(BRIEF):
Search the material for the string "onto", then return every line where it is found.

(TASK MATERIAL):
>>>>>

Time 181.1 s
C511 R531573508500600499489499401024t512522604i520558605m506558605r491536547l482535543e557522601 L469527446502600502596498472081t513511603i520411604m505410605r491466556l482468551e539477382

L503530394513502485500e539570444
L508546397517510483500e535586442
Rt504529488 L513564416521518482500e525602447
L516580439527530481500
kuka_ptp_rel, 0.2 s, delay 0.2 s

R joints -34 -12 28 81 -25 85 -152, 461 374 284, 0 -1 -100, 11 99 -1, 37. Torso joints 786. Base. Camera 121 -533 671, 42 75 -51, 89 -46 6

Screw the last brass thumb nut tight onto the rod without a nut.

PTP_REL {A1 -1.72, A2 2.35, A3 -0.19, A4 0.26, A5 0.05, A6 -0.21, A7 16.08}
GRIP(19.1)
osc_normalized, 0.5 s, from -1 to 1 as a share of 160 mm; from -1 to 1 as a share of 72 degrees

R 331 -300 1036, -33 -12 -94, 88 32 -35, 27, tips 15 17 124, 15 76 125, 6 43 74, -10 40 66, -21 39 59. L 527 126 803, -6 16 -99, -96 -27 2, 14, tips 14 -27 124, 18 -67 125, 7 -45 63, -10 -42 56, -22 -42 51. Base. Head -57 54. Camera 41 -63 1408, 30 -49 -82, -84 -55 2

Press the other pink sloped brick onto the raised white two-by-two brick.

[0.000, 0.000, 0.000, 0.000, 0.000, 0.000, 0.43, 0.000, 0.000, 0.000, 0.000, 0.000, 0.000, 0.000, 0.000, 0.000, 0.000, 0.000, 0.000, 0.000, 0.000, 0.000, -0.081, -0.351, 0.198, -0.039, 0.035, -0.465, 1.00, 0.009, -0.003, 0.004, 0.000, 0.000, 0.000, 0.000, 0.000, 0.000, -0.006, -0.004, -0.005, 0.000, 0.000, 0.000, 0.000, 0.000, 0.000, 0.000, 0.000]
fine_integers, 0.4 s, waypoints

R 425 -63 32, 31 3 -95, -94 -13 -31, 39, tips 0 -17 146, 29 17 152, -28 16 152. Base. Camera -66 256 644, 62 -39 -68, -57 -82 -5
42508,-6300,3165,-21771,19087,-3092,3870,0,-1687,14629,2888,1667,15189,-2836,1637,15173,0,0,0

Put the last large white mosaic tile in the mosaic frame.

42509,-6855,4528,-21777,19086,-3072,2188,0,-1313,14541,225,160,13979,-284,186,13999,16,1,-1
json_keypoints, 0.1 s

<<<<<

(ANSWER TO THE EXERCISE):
Screw the last brass thumb nut tight onto the rod without a nut.
Press the other pink sloped brick onto the raised white two-by-two brick.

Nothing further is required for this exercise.